For illustrative purposes below is an experiment, its implementation and some results. It does not apply above ideas instead tries to establish baseline by creating an analogy for grep and zgrep(decompress and search) tools.
- Implement GREP to search all matches of a regular expression on a stream reader.
- Unzip .gz files compressed files and retain a copy of original .gz file
- Read uncompressed file and GREP.
- Read compressed file, decompress and stream the content to GREP.
- Repeat and measure difference in time ( TO-DO NOTE: memory is another parameter to measure)
To ensure apples-to-apples comparison use one language for all of the above,
Source code for the implementation is here.
- It is based on GREP implementation using NFAs (available here) based on Kleene’s theorem which states equivalency between DFA and Regular Expressions.

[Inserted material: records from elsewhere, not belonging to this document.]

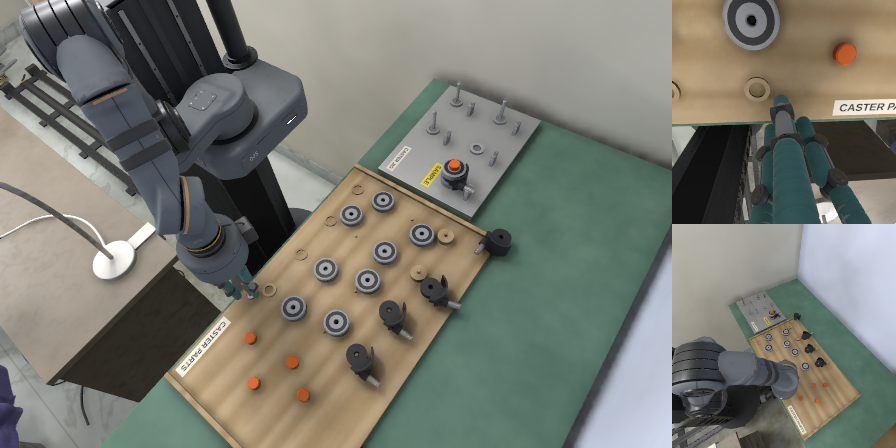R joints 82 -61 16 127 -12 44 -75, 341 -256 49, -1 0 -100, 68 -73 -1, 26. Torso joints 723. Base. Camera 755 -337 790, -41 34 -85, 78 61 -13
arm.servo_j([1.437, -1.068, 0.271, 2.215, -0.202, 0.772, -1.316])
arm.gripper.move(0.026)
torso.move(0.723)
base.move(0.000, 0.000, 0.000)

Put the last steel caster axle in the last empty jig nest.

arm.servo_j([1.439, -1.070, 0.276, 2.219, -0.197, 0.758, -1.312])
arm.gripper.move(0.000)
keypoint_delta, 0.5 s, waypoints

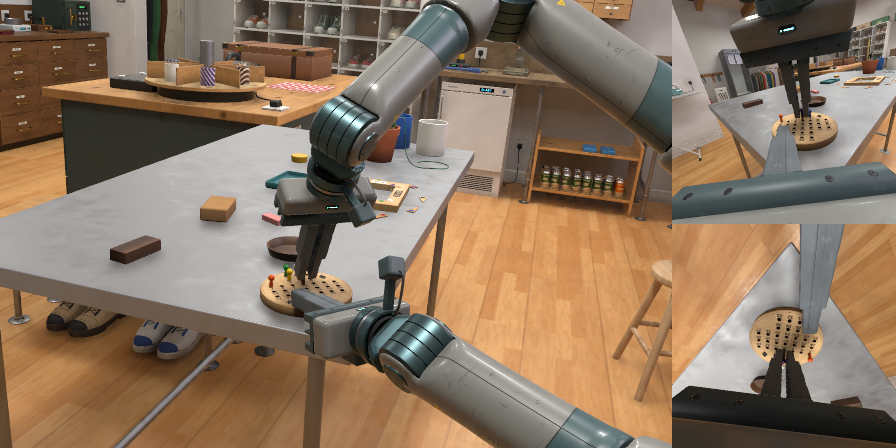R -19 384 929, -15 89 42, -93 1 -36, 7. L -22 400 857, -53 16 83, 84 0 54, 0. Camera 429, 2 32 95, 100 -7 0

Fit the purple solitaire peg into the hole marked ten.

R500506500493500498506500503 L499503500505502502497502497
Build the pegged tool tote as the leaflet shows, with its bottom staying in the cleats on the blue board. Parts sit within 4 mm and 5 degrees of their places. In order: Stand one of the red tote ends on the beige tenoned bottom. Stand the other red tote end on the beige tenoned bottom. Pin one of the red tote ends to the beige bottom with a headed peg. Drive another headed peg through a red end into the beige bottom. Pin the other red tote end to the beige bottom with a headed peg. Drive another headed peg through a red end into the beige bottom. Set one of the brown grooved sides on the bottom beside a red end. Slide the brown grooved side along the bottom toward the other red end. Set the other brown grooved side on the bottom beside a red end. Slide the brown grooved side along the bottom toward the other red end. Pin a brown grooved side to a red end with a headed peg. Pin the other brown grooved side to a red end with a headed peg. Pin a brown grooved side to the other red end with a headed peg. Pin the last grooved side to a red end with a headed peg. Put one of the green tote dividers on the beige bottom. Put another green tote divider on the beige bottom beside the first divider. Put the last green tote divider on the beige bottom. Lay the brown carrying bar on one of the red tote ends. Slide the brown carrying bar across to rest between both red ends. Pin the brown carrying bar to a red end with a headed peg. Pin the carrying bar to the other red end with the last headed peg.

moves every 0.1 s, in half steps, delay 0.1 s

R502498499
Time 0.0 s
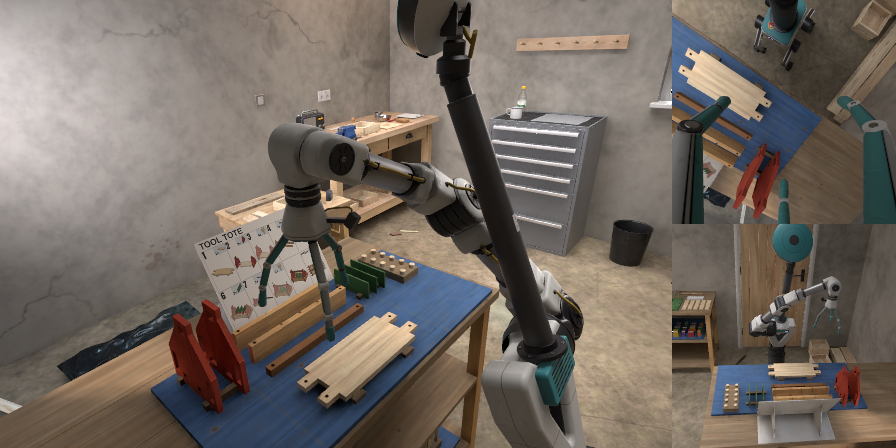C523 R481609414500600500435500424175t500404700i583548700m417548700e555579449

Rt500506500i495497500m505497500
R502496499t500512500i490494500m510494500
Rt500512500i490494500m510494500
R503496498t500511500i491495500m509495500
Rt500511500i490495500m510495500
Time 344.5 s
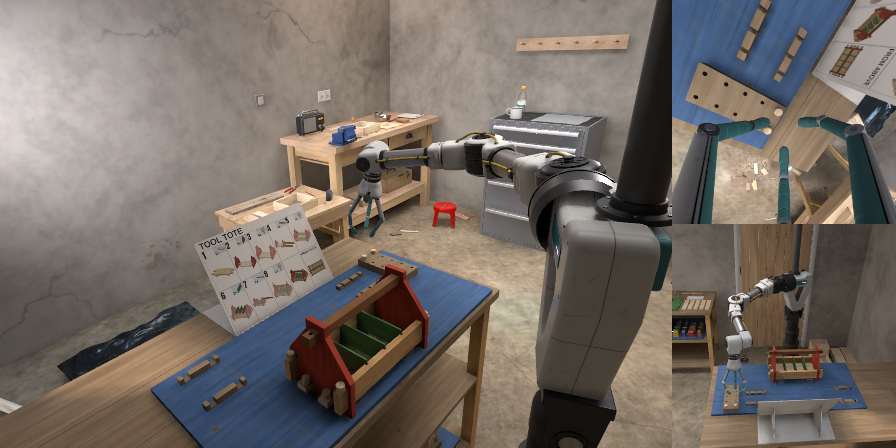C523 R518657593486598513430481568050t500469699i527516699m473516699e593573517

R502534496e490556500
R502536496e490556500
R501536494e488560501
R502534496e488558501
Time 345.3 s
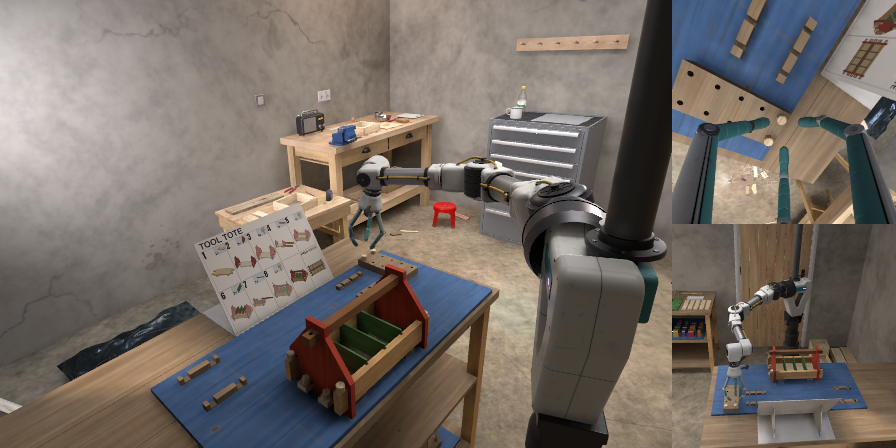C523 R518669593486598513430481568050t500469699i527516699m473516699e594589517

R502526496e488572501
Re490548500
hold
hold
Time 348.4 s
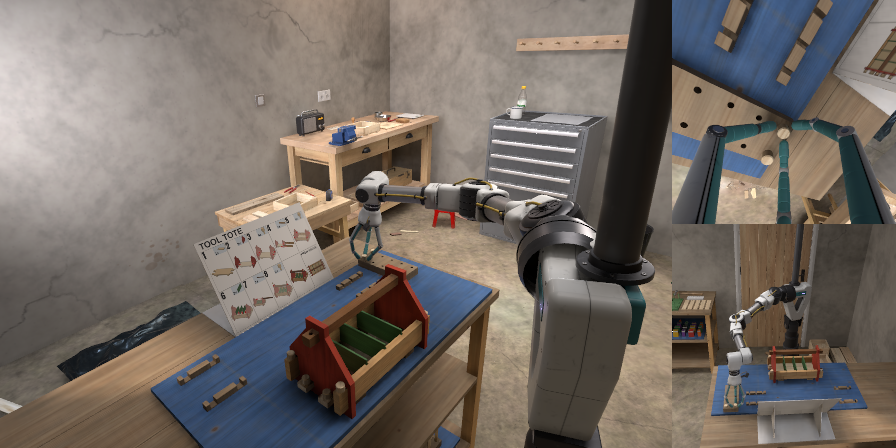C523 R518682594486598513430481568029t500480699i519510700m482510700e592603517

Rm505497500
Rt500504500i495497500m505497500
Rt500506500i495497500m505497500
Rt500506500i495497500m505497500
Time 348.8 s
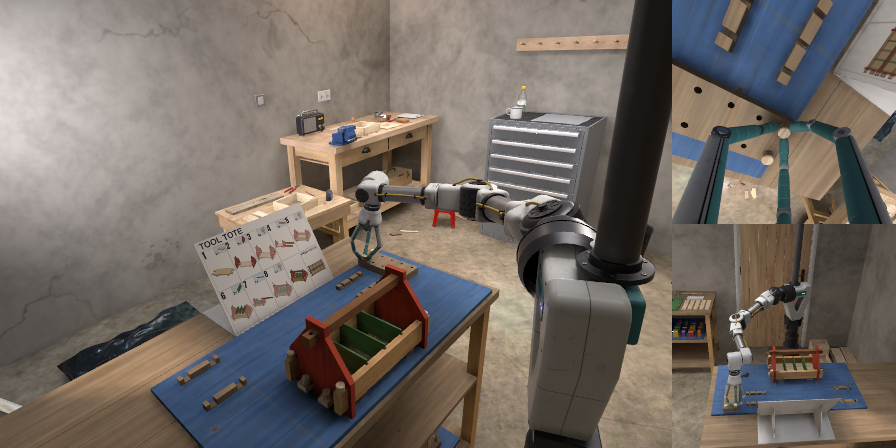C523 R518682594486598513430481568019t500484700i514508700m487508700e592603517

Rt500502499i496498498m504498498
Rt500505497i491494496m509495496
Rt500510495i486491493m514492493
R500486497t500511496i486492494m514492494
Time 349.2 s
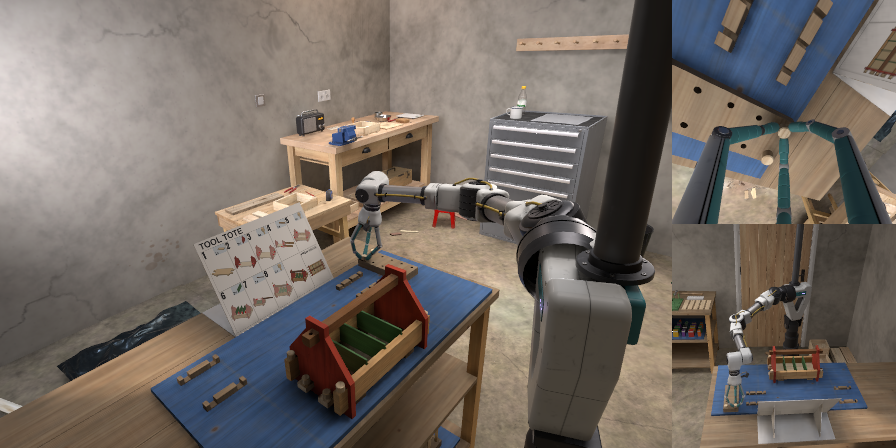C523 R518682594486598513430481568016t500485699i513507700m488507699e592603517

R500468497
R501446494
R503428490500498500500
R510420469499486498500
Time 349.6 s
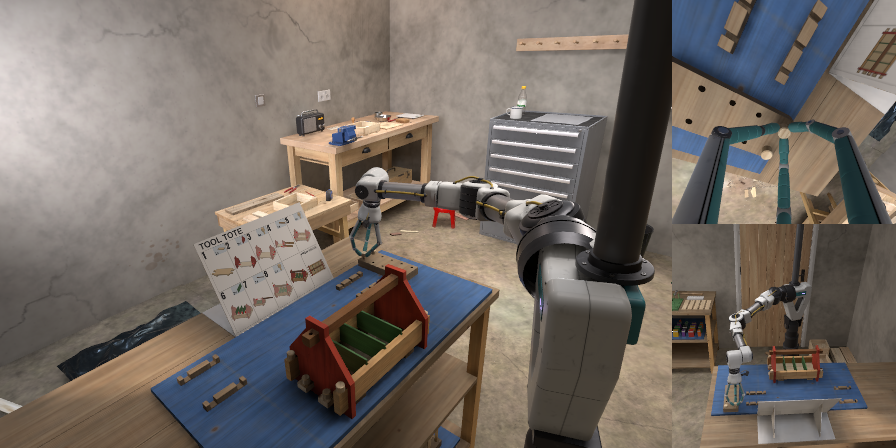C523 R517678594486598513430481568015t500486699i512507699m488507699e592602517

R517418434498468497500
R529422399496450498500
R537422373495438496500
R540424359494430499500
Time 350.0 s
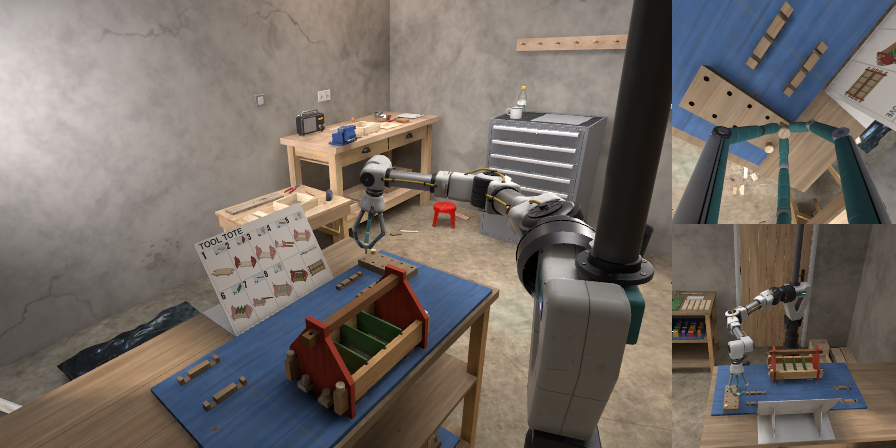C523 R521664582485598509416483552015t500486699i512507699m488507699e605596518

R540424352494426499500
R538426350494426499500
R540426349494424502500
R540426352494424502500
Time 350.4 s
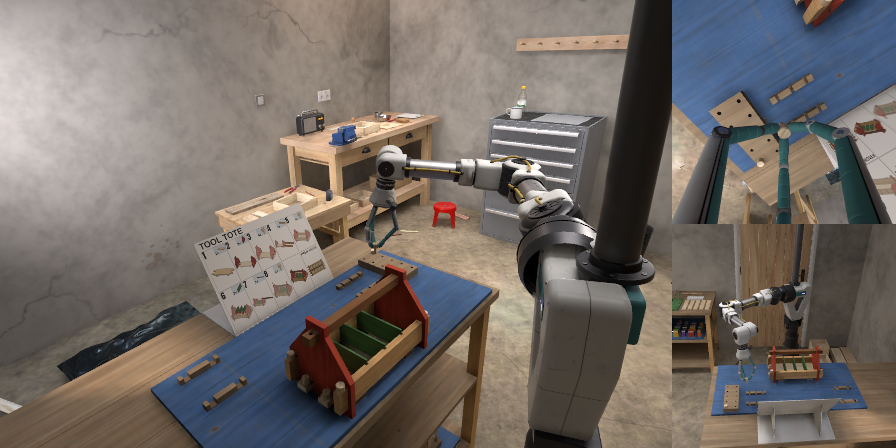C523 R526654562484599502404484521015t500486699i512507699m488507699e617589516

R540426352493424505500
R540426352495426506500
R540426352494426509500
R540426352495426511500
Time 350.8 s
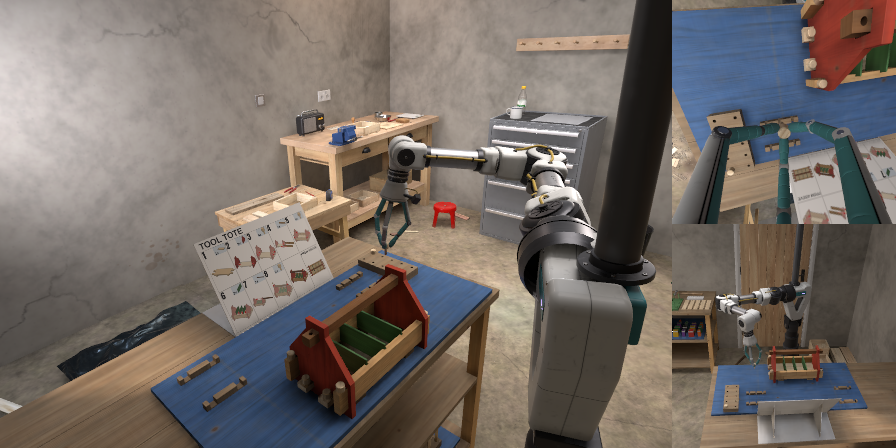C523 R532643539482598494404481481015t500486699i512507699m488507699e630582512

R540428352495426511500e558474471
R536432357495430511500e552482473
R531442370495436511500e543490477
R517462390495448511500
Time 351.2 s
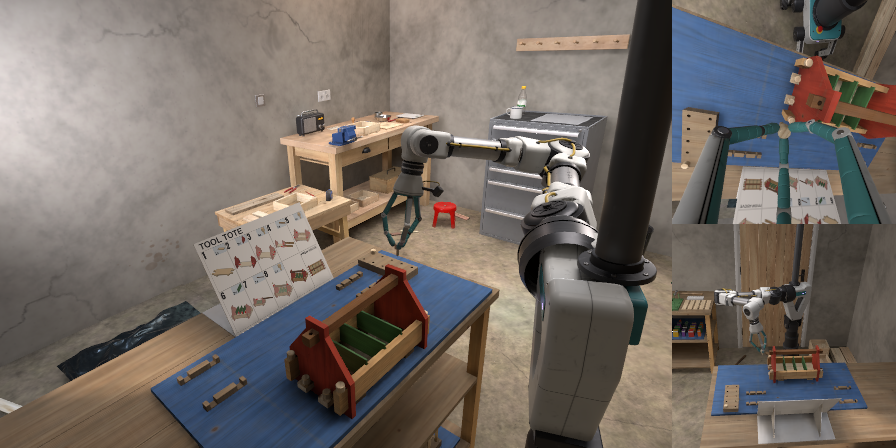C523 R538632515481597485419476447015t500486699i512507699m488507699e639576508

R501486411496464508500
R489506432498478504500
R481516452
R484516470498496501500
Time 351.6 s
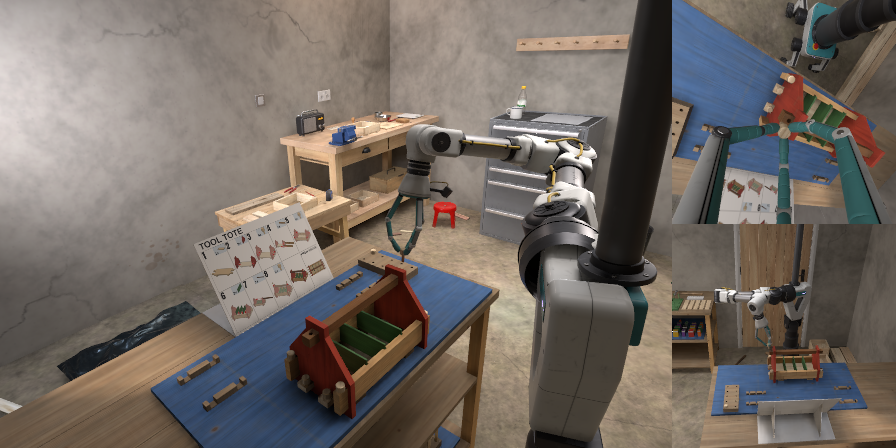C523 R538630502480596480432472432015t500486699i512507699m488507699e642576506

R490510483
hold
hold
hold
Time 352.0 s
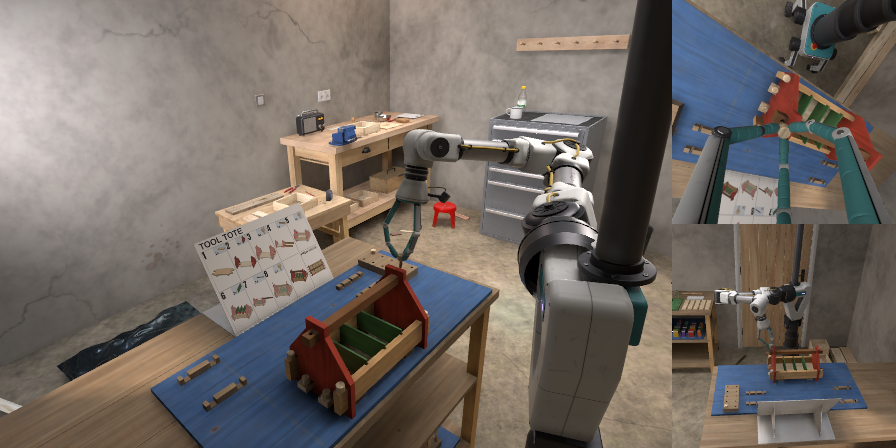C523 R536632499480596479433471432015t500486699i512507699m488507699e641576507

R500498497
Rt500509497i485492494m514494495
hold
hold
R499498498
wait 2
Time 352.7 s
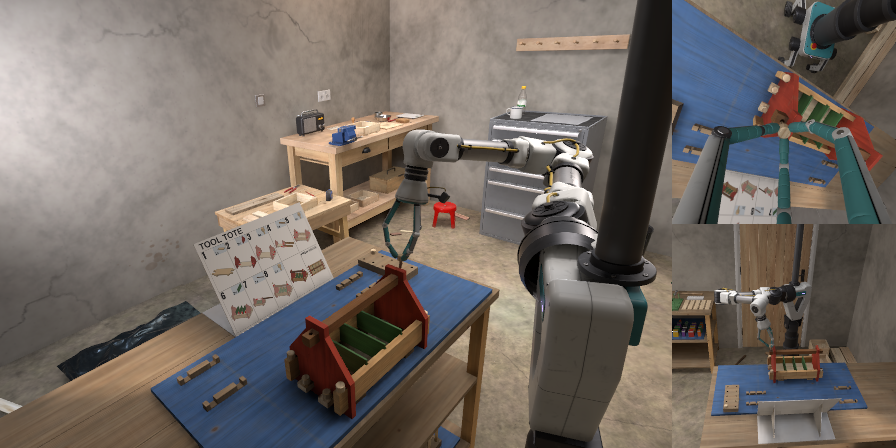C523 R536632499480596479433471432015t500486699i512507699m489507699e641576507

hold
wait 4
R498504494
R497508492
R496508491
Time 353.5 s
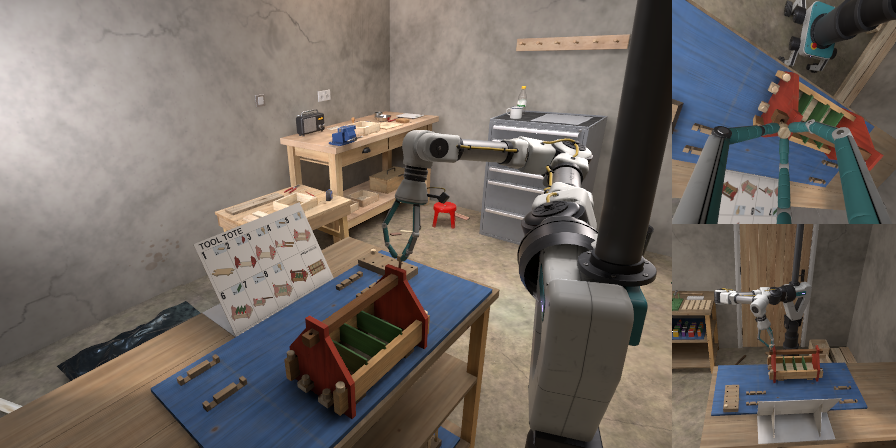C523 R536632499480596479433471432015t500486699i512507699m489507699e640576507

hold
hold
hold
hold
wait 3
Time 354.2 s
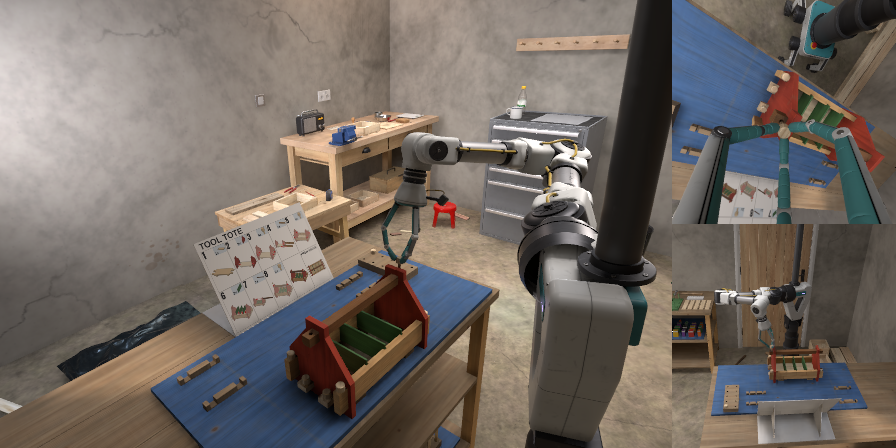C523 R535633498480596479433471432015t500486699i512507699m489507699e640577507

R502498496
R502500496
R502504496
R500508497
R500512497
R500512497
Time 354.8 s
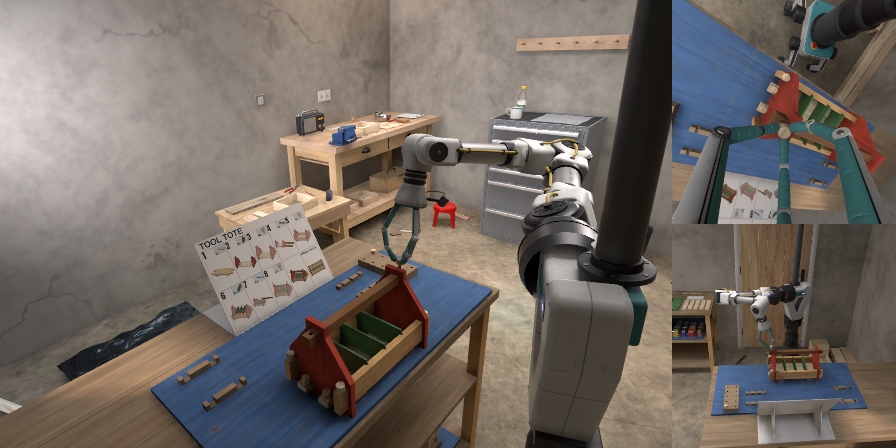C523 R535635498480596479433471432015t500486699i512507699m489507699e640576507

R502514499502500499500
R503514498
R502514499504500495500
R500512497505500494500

- For 22K compressed file and 225K uncompressed file and 1000 trials – Average Time difference uncompressed – compressed : -0.002 seconds i.e. the additional cost of decompressing and searching is 2 ms
- For 147K compressed file and 2.3M uncompressed file and 100 trials – Average Time difference between searching uncompressed vs compressed files is : -0.009 seconds. i.e. the additional cost of decompressing and searching is 9 ms.
- For 34M compressed file and 229M uncompressed file and 10 trials – Average Time difference between searchinguncompressed – compressed : -1.773 seconds i.e. the additionalcost of decompressing and searching is 1.773 seconds
- Attempt implementation of Flipped Search on LZW and LZ77 and compare results.